Что характерно, поэт этот, Лебедь, как вернулся с поля, так сразу и затихарился у себя в доме, и во всех обучениях участия не принимал – боялся, что станет живым обучающим экспонатом. Потому, все стали его называть не Лебедем, а Страусом, дескать, натворил дел, а харю свою поэтическую спрятал! Надо заметить, что и раньше все его не очень жаловали как поэта и никогда не называли Лебедем. Да и почему, собственно, Лебедь? На самом деле, история присвоения себе этого имени, характеризует поэта, как философа и бунтаря. А история проста: где-то в поле, как рассказывает он (поле у него вообще любимая тема), он услышал, что лебеди самые бесполезные, но самые утончённые птицы. И, как он признаётся, его очень больно между ног зацепило слово "бесполезные", зато окрылило слово "утончённые", и, паря в гордом одиночестве, он решил стать пусть самым бесполезным, но зато самым утончённым поэтом – так сказать, Лебедем от поэзии! Долго он парил в тот день возвышенно по полю, стараясь не замечать презрительную боль между ног. Только уже ночью, ложась спать, он заметил маленького крысёнка, вцепившегося зубами за болтающийся между ногами орган. Слава богу, крысёнок уже давно был в обмороке и вреда практически никакого не причинил.
Справедливости ради, скажу, что один стишок его полюбился землякам и они с удовольствием его орут, а в последнее время даже поют его или стонут, особенно после дегустации друг у друга молодого шестидесятиградусного белого вина. Вот такой:
В нашем саде в самом заде
Вся трава помятая!
То не ветер, то не буря,
То любовь проклятая!
Вот. В общем, утончённо... Но, сейчас-то, слава богу, не поют или не стонут. Сейчас спят...

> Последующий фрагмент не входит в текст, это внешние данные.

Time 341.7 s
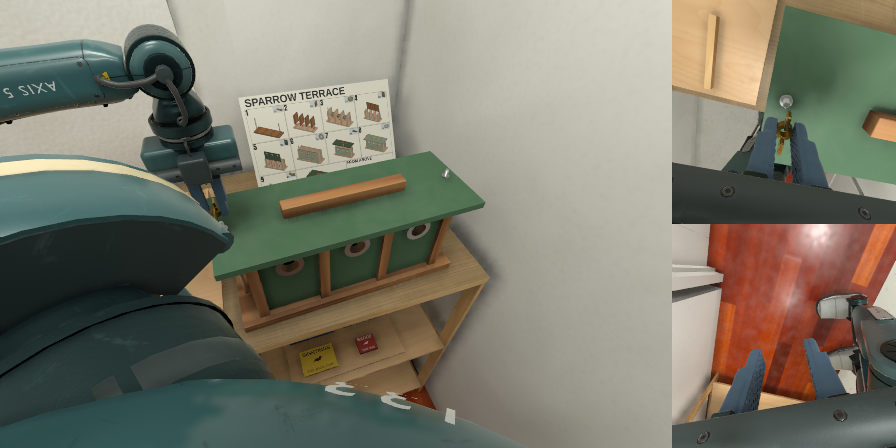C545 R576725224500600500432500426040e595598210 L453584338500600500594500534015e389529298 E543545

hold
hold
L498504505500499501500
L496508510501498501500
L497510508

Кто-то спит на кровати, а кто-то в бане. Старики все спят на печах, а молодые – на сеновалах. А вон мужик спит у самого порога. Сил, наверное, не хватило переступить – уробился, бедный. А какая-то баба в панталонах спит на крыше задом кверху. Ох, и волнительное зрелище: боюсь, крыша бы не проломилась – зад-то её как раз посреди крыши! Если проломится, потом пару лет с этой дыркой терпеливо жить будут, люди-то они ведь терпеливые, как я уже сказал. Осенью и весной в тазики будут собирать дождевую и талую воду, зимой в тулупах, да валенках будут спать, а утром будут откапывать друг друга из сугробов. Им-то ничего – они терпеливые, а мне переживай! Ох, и люди...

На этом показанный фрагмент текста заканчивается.